Will AGI appear within ten years? Can the next generation Gemini sense the environment? DeepMind CEO Hassabis talks about AI
https://news.miracleplus.com/share_link/20056
“I wouldn’t be surprised if we have AGI-like systems in the next ten years.” Demis Hassabis, co-founder and CEO of Google DeepMind, said recently on the artificial intelligence podcast Dwarkesh Podcast. During the hour-long show, Hassabis shared his thoughts on the nature of intelligence, reinforcement learning, scaling and alignment, AGI, multimodality and other topics.
NVIDIA Jensen Huang: AI will pass any test in five years
https://news.miracleplus.com/share_link/20057
On Friday (March 1), Eastern Time, Nvidia CEO Jensen Huang said at the Stanford Institute for Economic Policy Summit in California that he expects general artificial intelligence (AGI) to be available as soon as five years.
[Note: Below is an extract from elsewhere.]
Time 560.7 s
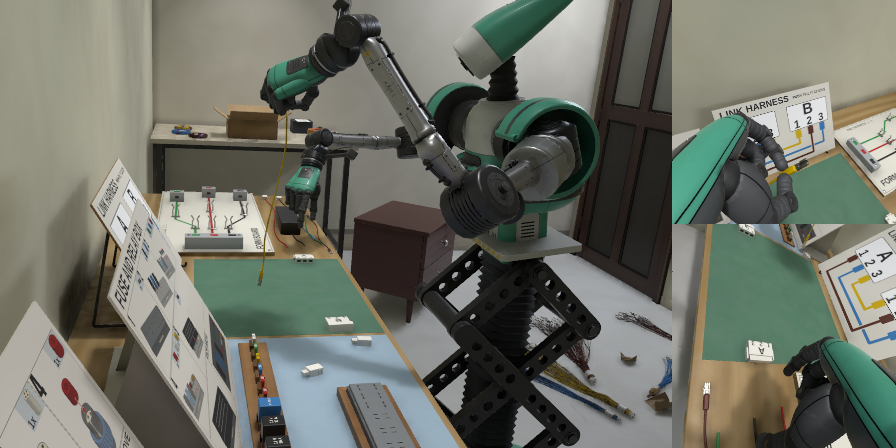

General artificial intelligence (AGI), also known as “strong artificial intelligence”, is a theoretical form of artificial intelligence, which refers to artificial intelligence that can learn and reason like humans, and has the potential to solve complex problems and make decisions independently. Since there is still no generally accepted definition of human intelligence, scientists in different fields have different definitions and standards for general artificial intelligence.
MWC2024, let’s see how outrageous the manufacturer’s new products can be!
https://news.miracleplus.com/share_link/20058
The Mobile World Congress (MWC) held in Barcelona has always been the place to showcase the latest and most advanced mobile technologies to the world. The theme of this conference is “VELOCITY”. Operators, mobile phone manufacturers and technology manufacturers from all over the world actively participate in the exhibition. Artificial intelligence dominates the release of most major innovative products, and the focus of the conference is on the development of AI and smartphones. combine. Many smartphone manufacturers point out that the artificial intelligence running on the device improves the security of the device, unlocks new applications, and is faster because the data processing is done on the phone. In this regard, CCS Insight chief analyst Ben Wood also said, “I think a big news at MWC will be the ability of large AI models to run on the device itself, which will very likely change the rules of the game.”